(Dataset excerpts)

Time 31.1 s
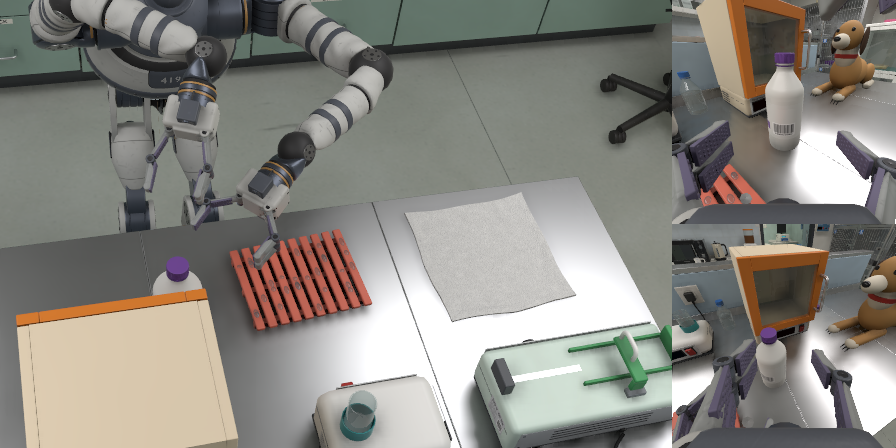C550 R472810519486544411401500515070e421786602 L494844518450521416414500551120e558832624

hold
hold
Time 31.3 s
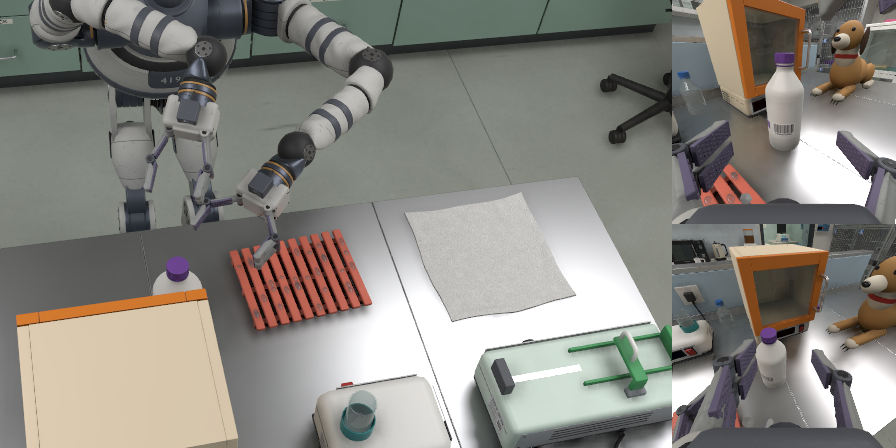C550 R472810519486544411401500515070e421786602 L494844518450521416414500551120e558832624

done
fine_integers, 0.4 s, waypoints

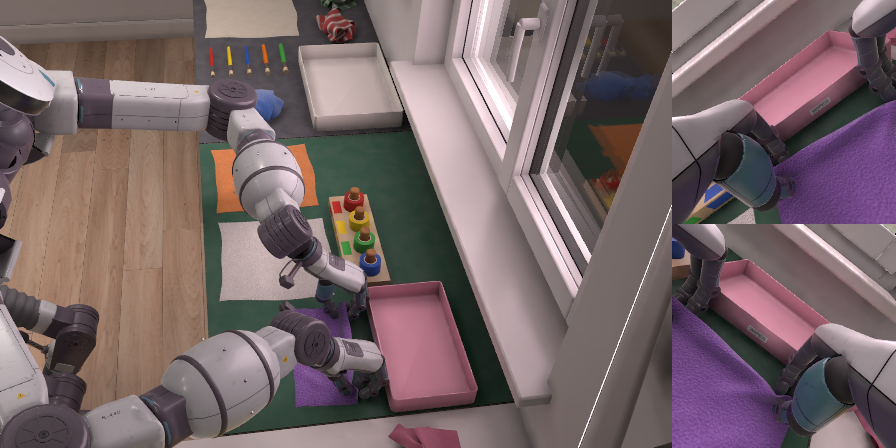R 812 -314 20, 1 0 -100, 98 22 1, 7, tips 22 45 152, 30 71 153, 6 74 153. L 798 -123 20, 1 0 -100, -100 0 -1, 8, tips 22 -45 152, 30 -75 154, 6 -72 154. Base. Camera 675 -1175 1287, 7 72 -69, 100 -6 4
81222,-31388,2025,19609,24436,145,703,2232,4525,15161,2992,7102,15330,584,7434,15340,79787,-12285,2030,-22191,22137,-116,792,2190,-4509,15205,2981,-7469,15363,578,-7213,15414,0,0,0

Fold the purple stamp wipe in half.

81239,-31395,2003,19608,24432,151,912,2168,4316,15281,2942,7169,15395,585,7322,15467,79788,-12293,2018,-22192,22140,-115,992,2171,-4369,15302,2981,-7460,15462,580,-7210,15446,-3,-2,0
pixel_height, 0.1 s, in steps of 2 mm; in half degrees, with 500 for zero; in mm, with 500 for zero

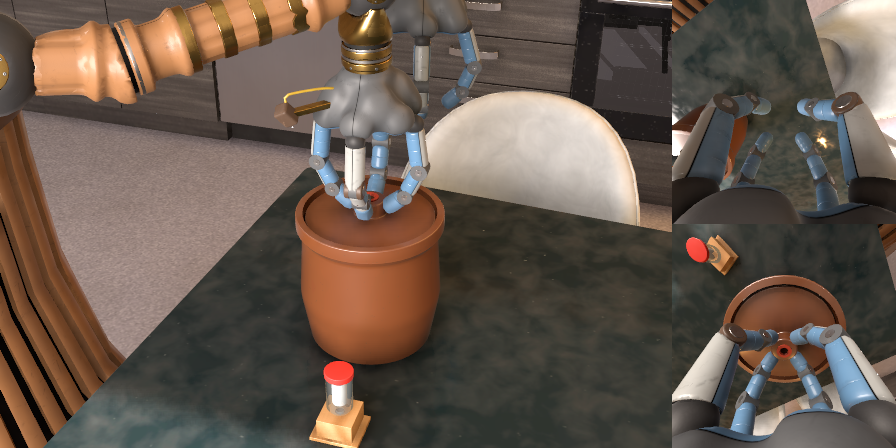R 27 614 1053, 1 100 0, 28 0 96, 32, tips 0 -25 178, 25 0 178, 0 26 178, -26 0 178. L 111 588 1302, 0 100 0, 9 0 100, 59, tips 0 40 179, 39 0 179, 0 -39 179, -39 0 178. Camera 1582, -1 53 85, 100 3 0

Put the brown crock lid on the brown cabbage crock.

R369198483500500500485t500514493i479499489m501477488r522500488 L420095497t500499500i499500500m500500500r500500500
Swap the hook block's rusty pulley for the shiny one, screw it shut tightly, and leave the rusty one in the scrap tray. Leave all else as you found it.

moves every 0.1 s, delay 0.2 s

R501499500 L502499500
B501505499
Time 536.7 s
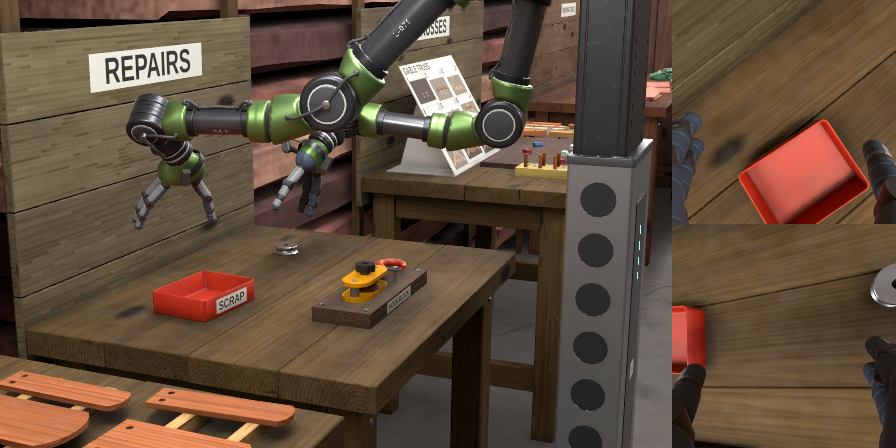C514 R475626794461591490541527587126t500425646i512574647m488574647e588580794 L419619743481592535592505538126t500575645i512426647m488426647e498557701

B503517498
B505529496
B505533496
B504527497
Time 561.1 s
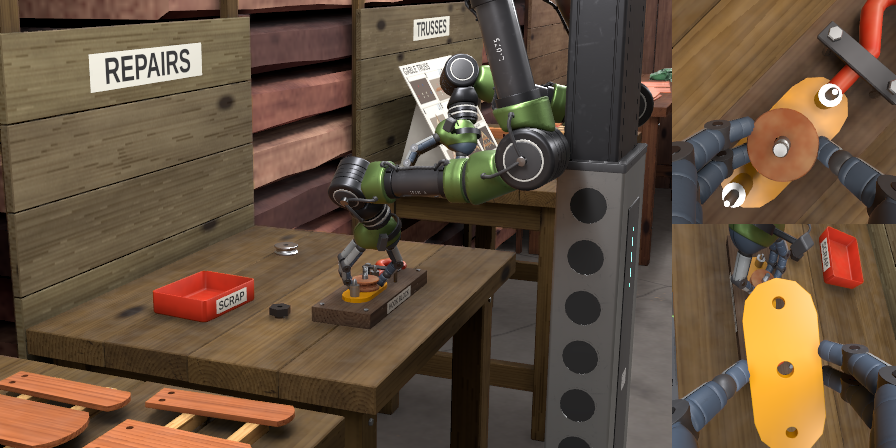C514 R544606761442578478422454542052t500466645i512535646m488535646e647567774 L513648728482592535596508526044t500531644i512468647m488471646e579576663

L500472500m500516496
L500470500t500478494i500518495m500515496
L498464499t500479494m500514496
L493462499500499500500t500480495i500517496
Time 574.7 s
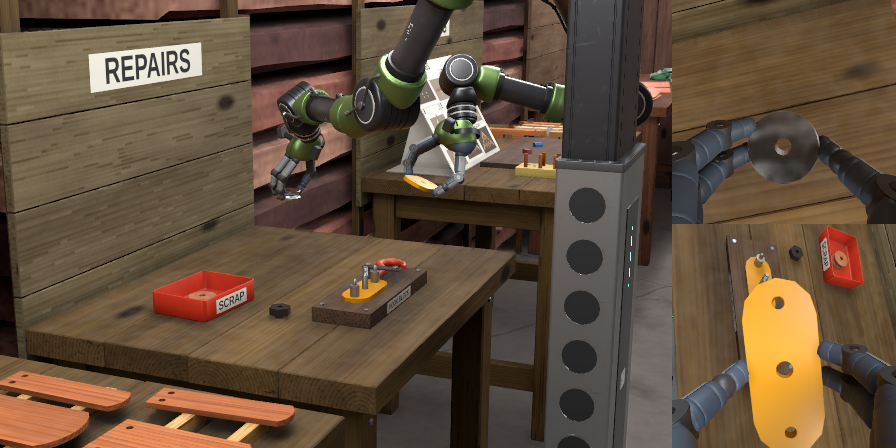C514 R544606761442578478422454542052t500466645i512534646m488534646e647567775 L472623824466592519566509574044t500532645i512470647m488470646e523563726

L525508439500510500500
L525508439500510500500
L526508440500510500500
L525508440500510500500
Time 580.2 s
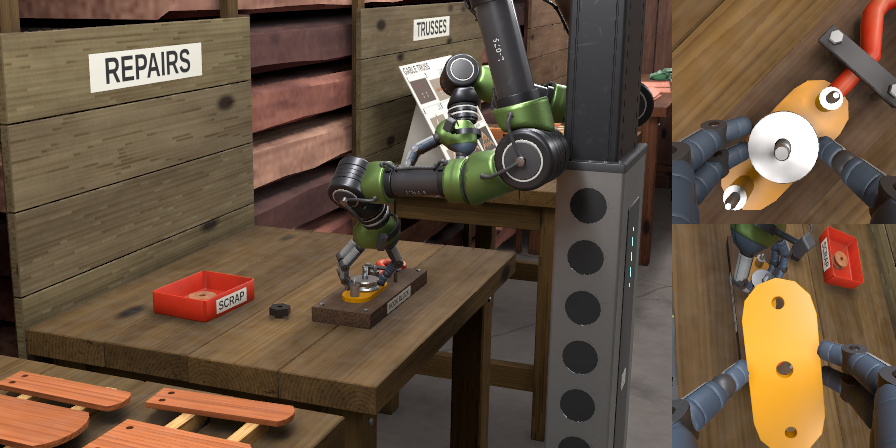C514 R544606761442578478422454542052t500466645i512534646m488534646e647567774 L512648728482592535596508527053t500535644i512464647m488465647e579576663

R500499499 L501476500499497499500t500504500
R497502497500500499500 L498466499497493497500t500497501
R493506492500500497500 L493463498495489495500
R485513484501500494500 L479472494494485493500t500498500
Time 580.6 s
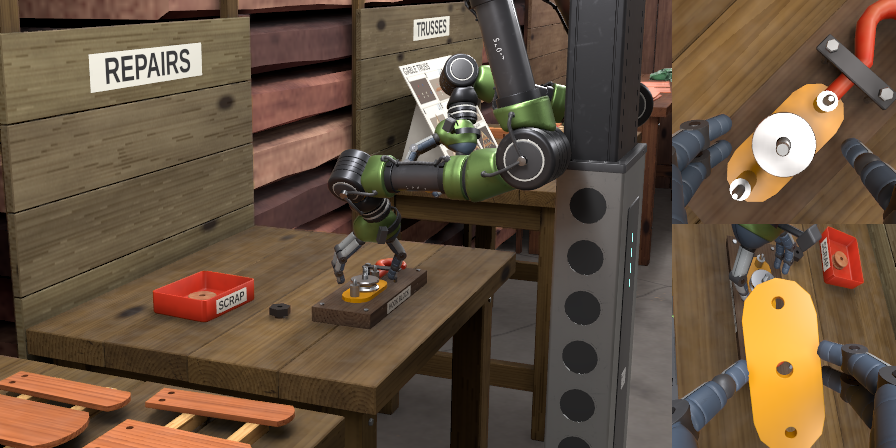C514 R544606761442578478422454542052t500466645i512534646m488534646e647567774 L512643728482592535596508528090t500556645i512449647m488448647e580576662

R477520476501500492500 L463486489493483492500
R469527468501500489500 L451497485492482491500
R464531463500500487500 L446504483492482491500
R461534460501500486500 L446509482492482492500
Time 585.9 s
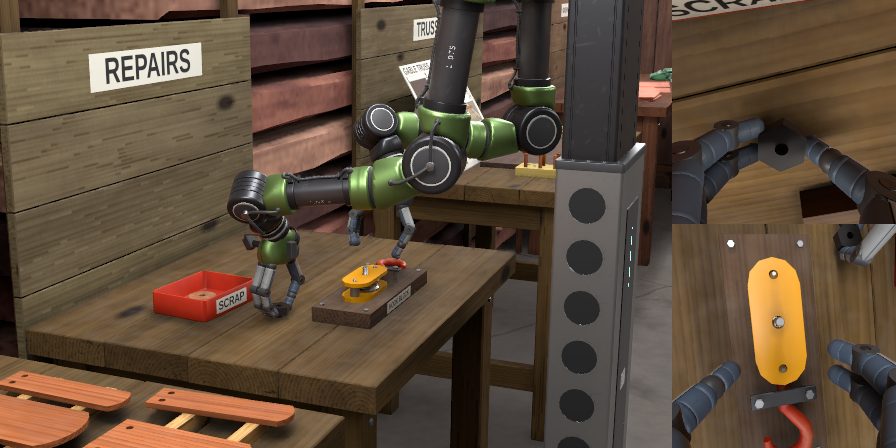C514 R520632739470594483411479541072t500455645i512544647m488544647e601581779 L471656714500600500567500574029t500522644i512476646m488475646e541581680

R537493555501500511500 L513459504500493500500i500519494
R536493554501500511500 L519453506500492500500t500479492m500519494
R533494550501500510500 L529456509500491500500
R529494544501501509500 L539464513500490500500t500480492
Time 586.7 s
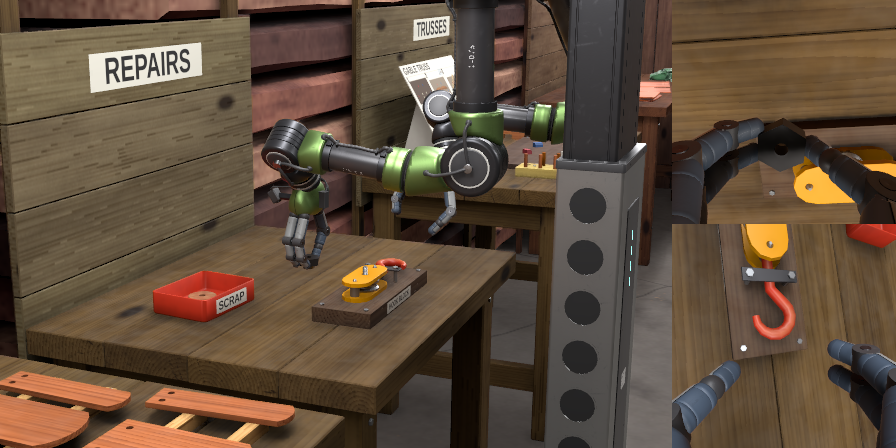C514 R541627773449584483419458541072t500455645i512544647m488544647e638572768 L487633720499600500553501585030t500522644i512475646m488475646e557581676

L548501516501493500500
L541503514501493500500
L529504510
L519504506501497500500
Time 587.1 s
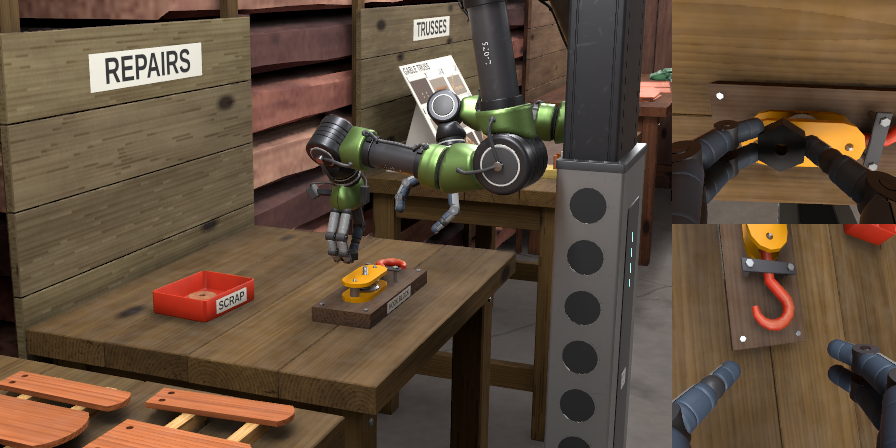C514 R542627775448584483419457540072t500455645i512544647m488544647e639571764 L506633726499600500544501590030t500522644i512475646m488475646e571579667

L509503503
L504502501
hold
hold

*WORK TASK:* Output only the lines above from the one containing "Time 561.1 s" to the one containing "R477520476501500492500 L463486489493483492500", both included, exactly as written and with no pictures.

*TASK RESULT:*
Time 561.1 s
C514 R544606761442578478422454542052t500466645i512535646m488535646e647567774 L513648728482592535596508526044t500531644i512468647m488471646e579576663

L500472500m500516496
L500470500t500478494i500518495m500515496
L498464499t500479494m500514496
L493462499500499500500t500480495i500517496
Time 574.7 s
C514 R544606761442578478422454542052t500466645i512534646m488534646e647567775 L472623824466592519566509574044t500532645i512470647m488470646e523563726

L525508439500510500500
L525508439500510500500
L526508440500510500500
L525508440500510500500
Time 580.2 s
C514 R544606761442578478422454542052t500466645i512534646m488534646e647567774 L512648728482592535596508527053t500535644i512464647m488465647e579576663

R500499499 L501476500499497499500t500504500
R497502497500500499500 L498466499497493497500t500497501
R493506492500500497500 L493463498495489495500
R485513484501500494500 L479472494494485493500t500498500
Time 580.6 s
C514 R544606761442578478422454542052t500466645i512534646m488534646e647567774 L512643728482592535596508528090t500556645i512449647m488448647e580576662

R477520476501500492500 L463486489493483492500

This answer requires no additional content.